The critical point $4$ lies in the interval $[0,6]$.Therefore the absolute maximum and absolute minimum must occur at the end of points of the interval$[0,6]$, or at the critical point $x=4$
Substituting x=0,4,6 into (1)

$$f(0)=8(0)-0=0$$

$$f(4)=8(4)-4^2=32-16=16 $$
$$f(6)=8(6)-6^2=48-36=12$$
Thus, the absolute minimum = $0$ at $x=0$ and absolute maximum=  $16$ at $x=4$.

Question 13
$ f(x)=x-2 \sin x:[-\pi / 4, \pi / 2]$.
Solution
The function is continuous and differentiable everywhere\\
To find the critical point:
$$f(x)=x-2 \sin x ———–(1)$$

differentiating w.r.t $x$
$$
f^{\prime}(x)=1-2 \cos x
$$
Set $$f^{\prime}(x)=0$$ $$ \Rightarrow 1-2 \cos x=0 $$ $$ \Rightarrow 2 \cos x=1$$
$$
\Rightarrow \cos x=\frac{1}{2} $$ $$ \Rightarrow x=\cos^{-1} (1 / 2)={\pi / 3}
$$
The critical point ${\pi / 3}$ lies in the interval $[-\pi / 4, \pi / 2]$.Therefore the absolute maximum and absolute minimum must occur at the end of points of the interval$[-\pi / 4, \pi / 2]$, or at the critical point $x={\pi / 3}$
substituting $x=-\pi/4, \quad \pi/3 $ and $\pi/2$ into (1).
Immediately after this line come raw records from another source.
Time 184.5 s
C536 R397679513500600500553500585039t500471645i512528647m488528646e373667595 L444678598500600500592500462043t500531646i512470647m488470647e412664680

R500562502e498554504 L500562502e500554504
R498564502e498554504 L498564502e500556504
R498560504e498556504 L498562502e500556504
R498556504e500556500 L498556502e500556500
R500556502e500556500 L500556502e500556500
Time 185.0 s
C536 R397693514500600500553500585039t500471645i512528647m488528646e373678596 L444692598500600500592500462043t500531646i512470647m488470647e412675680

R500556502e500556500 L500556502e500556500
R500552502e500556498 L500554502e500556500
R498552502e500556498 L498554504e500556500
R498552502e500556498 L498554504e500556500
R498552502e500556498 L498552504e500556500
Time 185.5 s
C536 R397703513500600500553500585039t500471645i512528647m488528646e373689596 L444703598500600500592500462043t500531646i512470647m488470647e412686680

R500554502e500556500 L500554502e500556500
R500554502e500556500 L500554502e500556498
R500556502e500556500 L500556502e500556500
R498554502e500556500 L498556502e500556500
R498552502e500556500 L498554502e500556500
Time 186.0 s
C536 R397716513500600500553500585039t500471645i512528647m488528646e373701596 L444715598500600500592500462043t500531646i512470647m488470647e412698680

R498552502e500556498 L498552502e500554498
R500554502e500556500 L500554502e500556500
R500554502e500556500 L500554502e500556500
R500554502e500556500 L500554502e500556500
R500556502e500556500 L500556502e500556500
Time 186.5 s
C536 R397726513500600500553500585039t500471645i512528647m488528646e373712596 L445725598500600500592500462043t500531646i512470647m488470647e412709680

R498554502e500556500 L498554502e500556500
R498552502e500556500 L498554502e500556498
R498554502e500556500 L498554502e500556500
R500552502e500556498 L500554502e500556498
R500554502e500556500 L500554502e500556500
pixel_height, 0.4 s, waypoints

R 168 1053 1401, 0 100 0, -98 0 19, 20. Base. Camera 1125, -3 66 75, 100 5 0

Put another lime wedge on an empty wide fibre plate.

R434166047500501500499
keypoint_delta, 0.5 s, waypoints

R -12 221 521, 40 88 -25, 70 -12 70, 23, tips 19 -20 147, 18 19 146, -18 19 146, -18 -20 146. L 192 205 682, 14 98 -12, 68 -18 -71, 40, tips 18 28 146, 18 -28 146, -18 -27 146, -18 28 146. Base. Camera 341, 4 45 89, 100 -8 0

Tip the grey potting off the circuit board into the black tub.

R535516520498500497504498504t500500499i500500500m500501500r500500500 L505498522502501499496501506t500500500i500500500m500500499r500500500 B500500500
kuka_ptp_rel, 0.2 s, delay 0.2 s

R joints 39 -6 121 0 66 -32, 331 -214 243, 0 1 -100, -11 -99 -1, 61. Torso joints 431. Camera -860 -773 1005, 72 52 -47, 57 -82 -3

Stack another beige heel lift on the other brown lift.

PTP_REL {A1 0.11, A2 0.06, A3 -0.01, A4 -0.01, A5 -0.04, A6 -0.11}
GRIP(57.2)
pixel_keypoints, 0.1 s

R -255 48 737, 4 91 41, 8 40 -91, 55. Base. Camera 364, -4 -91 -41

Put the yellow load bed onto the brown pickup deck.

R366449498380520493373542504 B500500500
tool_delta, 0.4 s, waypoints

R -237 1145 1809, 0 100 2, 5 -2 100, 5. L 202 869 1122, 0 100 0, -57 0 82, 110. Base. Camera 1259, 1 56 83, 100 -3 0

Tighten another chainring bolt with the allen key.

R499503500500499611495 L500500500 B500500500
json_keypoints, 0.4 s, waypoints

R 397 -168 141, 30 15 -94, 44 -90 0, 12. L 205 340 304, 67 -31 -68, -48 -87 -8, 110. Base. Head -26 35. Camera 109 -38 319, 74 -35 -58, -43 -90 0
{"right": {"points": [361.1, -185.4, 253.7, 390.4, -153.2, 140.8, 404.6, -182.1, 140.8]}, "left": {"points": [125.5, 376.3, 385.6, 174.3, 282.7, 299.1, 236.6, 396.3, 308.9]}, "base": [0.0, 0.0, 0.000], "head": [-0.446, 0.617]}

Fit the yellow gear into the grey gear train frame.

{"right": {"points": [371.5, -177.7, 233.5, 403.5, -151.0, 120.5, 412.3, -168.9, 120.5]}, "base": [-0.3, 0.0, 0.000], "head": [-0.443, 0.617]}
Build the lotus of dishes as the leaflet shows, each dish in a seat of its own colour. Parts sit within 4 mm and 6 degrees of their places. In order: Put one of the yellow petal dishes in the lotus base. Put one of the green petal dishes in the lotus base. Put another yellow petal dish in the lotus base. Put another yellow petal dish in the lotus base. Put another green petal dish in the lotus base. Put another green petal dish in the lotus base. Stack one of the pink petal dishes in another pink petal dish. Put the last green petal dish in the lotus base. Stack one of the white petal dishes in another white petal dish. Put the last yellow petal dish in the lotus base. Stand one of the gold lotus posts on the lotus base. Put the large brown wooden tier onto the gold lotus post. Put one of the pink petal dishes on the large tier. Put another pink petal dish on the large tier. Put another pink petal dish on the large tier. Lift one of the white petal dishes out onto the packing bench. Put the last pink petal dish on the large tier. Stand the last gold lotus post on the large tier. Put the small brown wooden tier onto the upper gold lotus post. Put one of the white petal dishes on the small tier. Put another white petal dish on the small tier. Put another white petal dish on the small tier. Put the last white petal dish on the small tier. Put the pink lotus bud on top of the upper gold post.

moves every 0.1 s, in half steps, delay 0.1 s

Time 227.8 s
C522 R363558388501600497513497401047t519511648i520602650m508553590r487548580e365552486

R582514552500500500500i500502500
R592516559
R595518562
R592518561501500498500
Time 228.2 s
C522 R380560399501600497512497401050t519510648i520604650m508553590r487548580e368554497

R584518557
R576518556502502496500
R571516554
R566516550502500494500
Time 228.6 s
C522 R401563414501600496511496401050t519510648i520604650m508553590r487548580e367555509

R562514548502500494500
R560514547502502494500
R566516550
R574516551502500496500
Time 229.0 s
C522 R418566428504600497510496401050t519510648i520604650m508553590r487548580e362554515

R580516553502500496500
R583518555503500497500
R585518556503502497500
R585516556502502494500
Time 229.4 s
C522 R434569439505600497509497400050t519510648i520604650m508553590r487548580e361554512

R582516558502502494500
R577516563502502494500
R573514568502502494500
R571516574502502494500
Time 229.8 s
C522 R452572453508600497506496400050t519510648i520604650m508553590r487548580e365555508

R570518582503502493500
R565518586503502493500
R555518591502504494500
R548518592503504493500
$$f\left(\frac{-\pi}{4}\right) & =-\frac{\pi}{4}-2sin\left(\frac{-\pi}{4}\right)$$ $$ &=-\frac{\pi}{4}+2sin\left(\frac{\pi}{4}\right)$$
$$ & =\frac{-\pi}{4}+\frac{2}{\sqrt{2}}=\frac{-\pi}{4}+\sqrt{2}$$
$$f\left(\frac{\pi}{3}\right) & =\frac{\pi}{3}-2 \sin \left(\frac{\pi}{3}\right)$$
$$ & =\frac{\pi}{3}-2\left(\frac{\sqrt{3}}{{2}}\right)=\frac{\pi}{3}-\sqrt{3$$
$$f\left(\frac{\pi}{2}\right) & =\frac{\pi}{2}-2 \sin \left(\frac{\pi}{2}\right)$$

$$ & =\frac{\pi}{2}-2(1)=\frac{\pi}{2}-2$$
Thus the maximum value of $f$ is $-\frac{\pi}{4}+\sqrt{2}$ at $x=-\pi / 4$ and the minimum value of $f$ is $\frac{\pi}{3}-\sqrt{3}$ at $x=\frac{\pi}{3}$.

Question 16

$$f(x)=|6-4x| ;[-3,3]$$

Solution
$$f(x)= \begin{cases} 6-4 x & 6-4 x \geq 0 \\ -(6-4x) & 6-4 x< 0\end{cases}\\$$
$$f(x)= \begin{cases} 6-4x & 6\geq 4x \\-6+4x) & 6< 4x\end{cases}\\$$
$$f(x)= \begin{cases} 6-4 x & x\leq \frac{3}{2} \\ -6+4x & x> \frac{3}{2}\end{cases} \quad (1)\\$$
$$f^{\prime}(x)= \begin{cases}-4 & x<3 / 2 \\ 4 & x>3 / 2\end{cases}\\$$

We see that $f^\prime(x)$ does not exist at $x=\frac{3}{2}$, therefore $x=\frac{3}{2}$ is the only critical point that lie on the interval $(-3,3)$.The absolute maximum and absolute minimum value of $f$ must occur either at the end point of the interval $[-3,3]$ or at $x=\frac{3}{2}$.
Substituting $-3$, $\frac{3}{2}$ and $3$ into (1)
$$ f(-3)=+6-4(-3)=+6+12=+18$$
$$f\left(\frac{3}{2}\right)=6-4\left(\frac{3}{2}\right)=6-6=0$$
$$f(3)=6+4(3)=-6+12=+6.$$
Thus absolute minimum value of $f$ is 0 at $x=3/2$ and absolute maximum value is 18 at $x=-3$.